45 CFR 260.58 – What penalty relief is available to a State whose failure to meet the work participation rates is attributable to providing federally recognized good cause domestic violence waivers?
(a)(1) We will determine that a State has reasonable cause if its failure to meet the work participation rates was attributable to federally recognized good cause domestic violence waivers granted to victims of domestic violence.
(2) To receive reasonable cause under the provisions of § 262.5(b) of this chapter, the State must provide evidence that it achieved the applicable rates, except with respect to any individuals who received a federally recognized good cause domestic violence waiver of work participation requirements. In other words, it must demonstrate that it met the applicable rates when such waiver cases are removed from the calculations at §§ 261.22(b) and 261.24(b) of this chapter.

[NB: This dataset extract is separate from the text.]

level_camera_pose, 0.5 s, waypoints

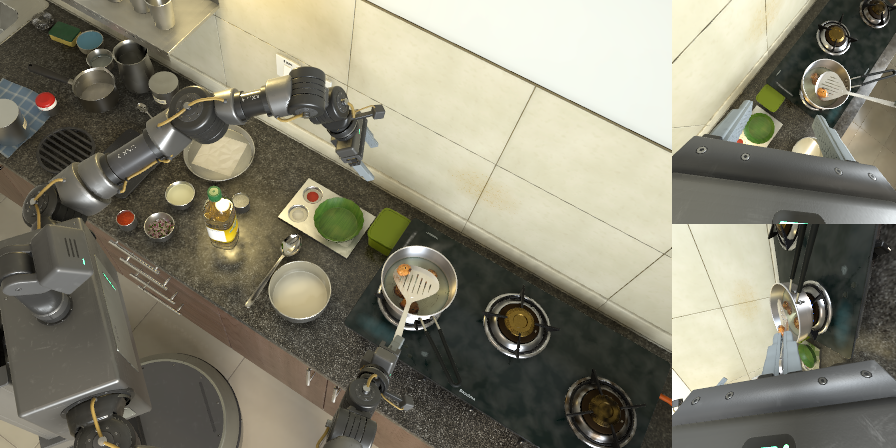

(b)(1) We will reduce a State’s penalty based on the degree of noncompliance to the extent that its failure to meet the work participation rates was attributable to federally recognized good cause domestic violence waivers.
(2) To receive a reduction based on degree of noncompliance under the provisions of § 261.51 of this chapter, a State granting federally recognized good cause domestic violence waivers of work participation requirements must demonstrate that it achieved participation rates above the threshold at § 261.51(b)(3) of this chapter, when such waiver cases are removed from the calculations at §§ 261.22(b) and 261.24(b) of this chapter.
(c) We may take federally recognized good cause domestic violence waivers of work requirements into consideration in deciding whether a State has achieved compliance or made significant progress towards achieving compliance in meeting the work participation rates during a corrective compliance period.
(d) To receive the penalty relief specified in paragraphs (a), (b), and (c) of this section, the State must submit the information specified at § 265.9(b)(5) of this chapter.